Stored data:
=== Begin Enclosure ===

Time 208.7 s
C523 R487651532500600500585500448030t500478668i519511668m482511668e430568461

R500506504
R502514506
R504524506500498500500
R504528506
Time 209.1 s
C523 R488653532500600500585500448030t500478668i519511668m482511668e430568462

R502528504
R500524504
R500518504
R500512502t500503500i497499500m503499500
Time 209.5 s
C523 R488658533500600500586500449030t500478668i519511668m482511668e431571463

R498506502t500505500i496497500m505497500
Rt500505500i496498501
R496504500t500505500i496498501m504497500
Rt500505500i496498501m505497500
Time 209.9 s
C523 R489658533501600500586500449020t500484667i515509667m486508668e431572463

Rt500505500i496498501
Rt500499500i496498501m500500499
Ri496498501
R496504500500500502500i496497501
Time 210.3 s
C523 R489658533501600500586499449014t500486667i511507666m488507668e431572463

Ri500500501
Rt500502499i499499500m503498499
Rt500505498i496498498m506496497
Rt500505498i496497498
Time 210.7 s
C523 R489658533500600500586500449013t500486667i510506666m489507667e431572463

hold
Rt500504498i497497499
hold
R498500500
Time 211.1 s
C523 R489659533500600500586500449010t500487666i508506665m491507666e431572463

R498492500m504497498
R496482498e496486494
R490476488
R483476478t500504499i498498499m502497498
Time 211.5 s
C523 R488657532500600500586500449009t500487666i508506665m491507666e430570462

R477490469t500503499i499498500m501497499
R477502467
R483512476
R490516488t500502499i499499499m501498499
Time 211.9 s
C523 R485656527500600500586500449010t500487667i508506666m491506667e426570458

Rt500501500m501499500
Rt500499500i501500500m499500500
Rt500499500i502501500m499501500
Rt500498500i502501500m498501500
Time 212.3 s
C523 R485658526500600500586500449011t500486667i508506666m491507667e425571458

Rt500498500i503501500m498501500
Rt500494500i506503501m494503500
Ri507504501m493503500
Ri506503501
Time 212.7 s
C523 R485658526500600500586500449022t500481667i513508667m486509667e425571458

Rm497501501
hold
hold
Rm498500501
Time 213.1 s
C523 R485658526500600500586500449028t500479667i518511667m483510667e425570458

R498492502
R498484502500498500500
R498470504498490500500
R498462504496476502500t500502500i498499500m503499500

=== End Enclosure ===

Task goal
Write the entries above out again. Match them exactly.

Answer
Time 208.7 s
C523 R487651532500600500585500448030t500478668i519511668m482511668e430568461

R500506504
R502514506
R504524506500498500500
R504528506
Time 209.1 s
C523 R488653532500600500585500448030t500478668i519511668m482511668e430568462

R502528504
R500524504
R500518504
R500512502t500503500i497499500m503499500
Time 209.5 s
C523 R488658533500600500586500449030t500478668i519511668m482511668e431571463

R498506502t500505500i496497500m505497500
Rt500505500i496498501
R496504500t500505500i496498501m504497500
Rt500505500i496498501m505497500
Time 209.9 s
C523 R489658533501600500586500449020t500484667i515509667m486508668e431572463

Rt500505500i496498501
Rt500499500i496498501m500500499
Ri496498501
R496504500500500502500i496497501
Time 210.3 s
C523 R489658533501600500586499449014t500486667i511507666m488507668e431572463

Ri500500501
Rt500502499i499499500m503498499
Rt500505498i496498498m506496497
Rt500505498i496497498
Time 210.7 s
C523 R489658533500600500586500449013t500486667i510506666m489507667e431572463

hold
Rt500504498i497497499
hold
R498500500
Time 211.1 s
C523 R489659533500600500586500449010t500487666i508506665m491507666e431572463

R498492500m504497498
R496482498e496486494
R490476488
R483476478t500504499i498498499m502497498
Time 211.5 s
C523 R488657532500600500586500449009t500487666i508506665m491507666e430570462

R477490469t500503499i499498500m501497499
R477502467
R483512476
R490516488t500502499i499499499m501498499
Time 211.9 s
C523 R485656527500600500586500449010t500487667i508506666m491506667e426570458

Rt500501500m501499500
Rt500499500i501500500m499500500
Rt500499500i502501500m499501500
Rt500498500i502501500m498501500
Time 212.3 s
C523 R485658526500600500586500449011t500486667i508506666m491507667e425571458

Rt500498500i503501500m498501500
Rt500494500i506503501m494503500
Ri507504501m493503500
Ri506503501
Time 212.7 s
C523 R485658526500600500586500449022t500481667i513508667m486509667e425571458

Rm497501501
hold
hold
Rm498500501
Time 213.1 s
C523 R485658526500600500586500449028t500479667i518511667m483510667e425570458

R498492502
R498484502500498500500
R498470504498490500500
R498462504496476502500t500502500i498499500m503499500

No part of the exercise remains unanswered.